La fede appassionata non perde mai il suo ancoraggio alla dottrina ed è ciò che il saggio di Rocchetta e Manes vuole dimostrare. L’unico cedimento è forse nella raffigurazione di copertina che rimanda a certe immaginette devozionali “pateticamente” oleografiche e retoriche. Proprio per questo accostiamo, come antidoto, un altro libro di taglio iconografico che s’intitola appunto La tenerezza di Dio e che è stato approntato da Giovanna Parravicini, una ricercatrice italiana che vive a Mosca. Basterebbe soltanto confrontare una delle tante icone russe denominate «Madre di Dio della Tenerezza», offerte nel primo capitolo, con lo stile della copertina citata per avere l’immediata evidenza dell’autenticità rispetto allo stereotipo. Il piccolo Gesù tende il suo visino alla guancia di Maria il cui capo è curvo su di lui mentre le sue mani ne stringono il corpicino. Il tutto, però, in un clima di sobrietà e persino di ieratica solennità.
Questa icona è detta in greco Eléousa (dal citato sostantivo éleos, derivante dal verbo eleéin, due vocaboli presenti una sessantina di volte nel Nuovo Testamento), oppure Glykophílousa, cioè “amante della dolcezza”, o Umilénie nello slavo ecclesiastico, ed è l’incarnazione dell’arte della carezza che manifesta «i due pilastri dell’amore di Dio, la vicinanza e la tenerezza», come diceva papa Francesco. La raccolta di icone che l’autrice allinea in questa sorta di galleria mistico-artistica copre l’intero arco della vicenda di Cristo, dalle profezie messianiche alla famiglia di Gesù, dal suo Natale fino alla sua fine tragica nella crocifissione ma gloriosa nella risurrezione, per approdare alla tappa terminale del giudizio universale. E tutto è letto secondo il prisma interpretativo della tenerezza, spesso esaltata dallo spettro cromatico intenso e fin energico. È una tenerezza che ha sempre una matrice spirituale, come testimonia uno dei santi russi più popolari, Sergio di Radonez (XVI sec.): «Quando sono triste, la Madre di Dio piange con me. Quando il mio animo è lieto, la Madre di Dio sorride con me. Quando mi sento peccatore, la Madre di Dio intercede per me».
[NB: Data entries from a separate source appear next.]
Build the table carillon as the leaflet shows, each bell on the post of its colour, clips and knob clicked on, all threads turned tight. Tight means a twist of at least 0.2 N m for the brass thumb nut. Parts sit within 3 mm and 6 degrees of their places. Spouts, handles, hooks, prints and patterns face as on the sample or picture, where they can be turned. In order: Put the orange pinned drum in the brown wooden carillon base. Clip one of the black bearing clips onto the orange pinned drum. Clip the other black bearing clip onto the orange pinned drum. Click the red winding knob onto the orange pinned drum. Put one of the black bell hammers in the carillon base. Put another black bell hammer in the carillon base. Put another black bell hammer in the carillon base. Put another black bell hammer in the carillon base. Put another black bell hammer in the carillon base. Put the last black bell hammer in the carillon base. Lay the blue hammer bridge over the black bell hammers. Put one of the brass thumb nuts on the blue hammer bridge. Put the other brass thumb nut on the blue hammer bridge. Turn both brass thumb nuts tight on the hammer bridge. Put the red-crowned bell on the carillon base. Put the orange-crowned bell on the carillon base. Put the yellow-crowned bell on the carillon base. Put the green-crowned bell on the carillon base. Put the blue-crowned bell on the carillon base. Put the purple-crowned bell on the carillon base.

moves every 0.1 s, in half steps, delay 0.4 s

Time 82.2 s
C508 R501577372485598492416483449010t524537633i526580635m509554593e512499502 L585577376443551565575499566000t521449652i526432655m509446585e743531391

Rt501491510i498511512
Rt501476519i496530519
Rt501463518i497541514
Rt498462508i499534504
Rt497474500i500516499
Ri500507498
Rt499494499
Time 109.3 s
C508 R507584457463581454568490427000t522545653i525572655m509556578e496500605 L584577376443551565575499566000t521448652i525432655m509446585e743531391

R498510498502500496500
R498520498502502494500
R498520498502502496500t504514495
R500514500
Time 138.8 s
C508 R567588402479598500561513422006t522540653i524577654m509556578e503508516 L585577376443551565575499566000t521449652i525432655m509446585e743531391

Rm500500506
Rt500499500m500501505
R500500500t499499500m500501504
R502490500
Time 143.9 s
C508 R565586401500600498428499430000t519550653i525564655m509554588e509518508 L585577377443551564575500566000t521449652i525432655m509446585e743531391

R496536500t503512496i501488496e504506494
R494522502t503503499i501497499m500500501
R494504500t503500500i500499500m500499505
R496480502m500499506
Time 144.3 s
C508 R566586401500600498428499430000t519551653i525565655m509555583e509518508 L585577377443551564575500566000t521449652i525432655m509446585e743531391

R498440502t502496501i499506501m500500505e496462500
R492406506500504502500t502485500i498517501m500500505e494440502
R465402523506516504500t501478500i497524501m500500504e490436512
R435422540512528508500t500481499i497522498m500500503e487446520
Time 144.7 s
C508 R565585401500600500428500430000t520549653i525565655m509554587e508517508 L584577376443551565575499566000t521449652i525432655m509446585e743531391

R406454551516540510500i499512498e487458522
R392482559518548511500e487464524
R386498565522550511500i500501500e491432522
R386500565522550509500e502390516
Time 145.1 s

Carlo Rocchetta – Rosalba Manes, La tenerezza grembo di Dio amore , Dehoniane, Bologna, pagg. 223, € 22,00.
Giovanna Parravicini, La tenerezza di Dio , Paoline – San Paolo, Cinisello Balsamo (Milano), pagg. 187, € 28,00.
Si veda anche Walter Kasper, Papa Francesco. La rivoluzione della tenerezza e dell’amore , Queriniana, Brescia, pagg. 134, € 13,00.